ON SWEDEN‘S POSITION:
”We want the overall spending levels to come down and also a more modern budget. It should more address the competitiveness problems that we see in Europe.
“We can see that we have nine net contributors that are contributing quite much to the EU budget. I think it’s a value in itself if these nine countries could stick together and bring down the expenditure levels.”
“It is clear that there we are part of a group that pays a lot. We are thorough with how the money is used. There are a lot of countries in Europe with big problems and you can’t suddenly pop up in Brussels now and pretend that this isn’t the case anymore.”
“My idea is that you have to keep your loaded gun in your pocket and once you put it on the table you are putting so much pressure on the negotiations that they don’t lead anywhere. I always have a loaded gun in my pocket during negotiations, only figuratively speaking, of course.”
ON THE NETHERLANDS’ POSITION AS A NET CONTRIBUTOR:
“We accept that the Netherlands will remain a net contributor, but we will insist on a fair deal that includes our rebate and a modern and sober EU budget that reflects these austere times.”
”I‘m not sure we’ll succeed in one go. It’s very complex. I have been in touch with several colleagues over the past days and only had one message.
“If it doesn’t happen at once we have to avoid worsening the atmosphere by so much that we need months to restore personal relations.
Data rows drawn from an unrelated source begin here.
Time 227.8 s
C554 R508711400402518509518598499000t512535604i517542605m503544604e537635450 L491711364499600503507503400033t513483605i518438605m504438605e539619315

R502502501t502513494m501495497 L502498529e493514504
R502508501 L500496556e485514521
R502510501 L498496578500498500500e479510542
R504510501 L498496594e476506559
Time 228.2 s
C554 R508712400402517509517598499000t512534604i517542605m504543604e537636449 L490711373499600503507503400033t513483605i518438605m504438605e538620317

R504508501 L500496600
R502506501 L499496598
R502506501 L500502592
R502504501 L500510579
Let’s try to get talks to a quiet end and continue in January.”
LUXEMBOURG‘S PRIME MINISTER JEAN-CLAUDE JUNCKER
“I expect very tough negotiations, things are not close enough to get to a quick agreement.”
“We don’t need much more money but also not a lot less. We have made decisions about the past years, also the European Council (...) to finance adequately.”
ON BRITAIN‘S POSITION:
“I can’t imagine how we can convince them, but they will have to be convinced.”
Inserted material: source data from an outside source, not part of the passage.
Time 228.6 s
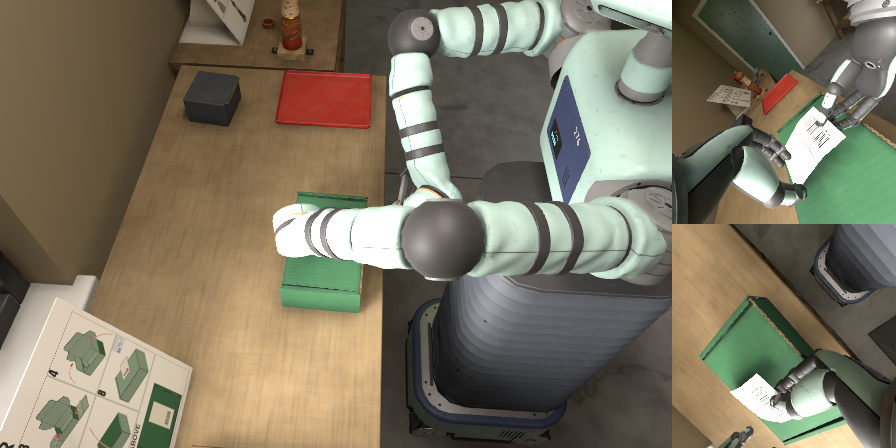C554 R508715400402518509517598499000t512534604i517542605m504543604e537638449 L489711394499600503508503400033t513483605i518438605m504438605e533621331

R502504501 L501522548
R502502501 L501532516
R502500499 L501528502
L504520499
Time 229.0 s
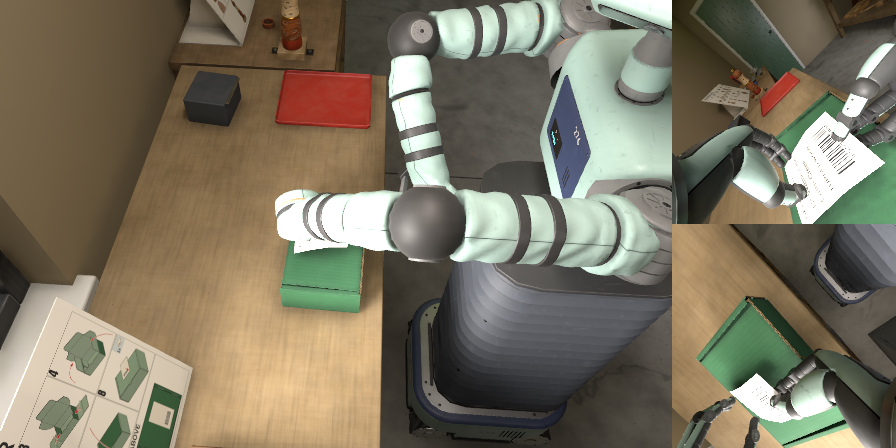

”These are very important negotiations. Clearly at a time when we are making difficult decisions at home over public spending it would be quite wrong, it is quite wrong, for there to be proposals for this increased extra spending in the EU.
“So we are going to be negotiating very hard for a good deal for Britain’s taxpayers and for Europe’s taxpayers and to keep the British rebate.”
ON BELGIUM‘S APPROACH:
“We want an ambitious European budget. We need a good budget to have more solidarity in Europe, for different countries and different policy areas such as agriculture...”
ASKED ABOUT BRITAIN‘S APPROACH:
”It’s a shame that for the British, Europe is primarily a single market. For me, for Belgium, Europe is more solidarity and prosperity for all Europeans, so I will plead with somebody such as David Cameron for more an ambitious budget.
“Is this possible or not, we will see, but I hope that other countries such as Italy and France will support us for the ambitious budget.”
“I‘m afraid that it will be another marathon.”